Speaker: Derek Southall 24 Feb. '98

Derek Southall is a distinguished painter who started his career in London in 1950 and is now living in Somerset. His work was exhibited at the Tate and it is represented in several other national collections. In the mid 70's, he was an Artist in Residence at Yale. The Victoria Gallery in Bath mounted in 1993 a major exhibition of his work under the title " From Bath to Cythera" which explored his conception of his art as a journey through life.
For Southall, some experiences trigger a remembered image which can sustain him for several years. Dependence on memory and the effect of time itself on his outlook made him think of Proust, who cut himself off from society in order to deal with his earlier experience and whose great novel " In Search of Lost Time" is an attempt to give shape to it.

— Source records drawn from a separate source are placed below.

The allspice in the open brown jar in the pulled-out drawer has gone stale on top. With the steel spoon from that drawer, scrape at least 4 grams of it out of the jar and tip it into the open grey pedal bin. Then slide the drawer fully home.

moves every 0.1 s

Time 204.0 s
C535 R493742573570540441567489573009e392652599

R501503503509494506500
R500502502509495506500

This was a very personal interpretation of the link between literature and visual art, profusely illustrated by Southall with his work over a period of almost half a century, with comments on his ideas, changes and turning points in his life.
There are four important ideas which sustain his work:
1) An invention that is not led by feeling is neither a real invention or real art.
2) An artist has to ask himself permission to start on something new.
3) There are important changes, but there is no single resolution in painting.
4) The last mark the painter makes is the first thing the viewer sees, as opposed to what happens with writing.
In all, this was an uniquely interesting session, which gave visual expression to some of Proust's writing through the work of a genuine artist.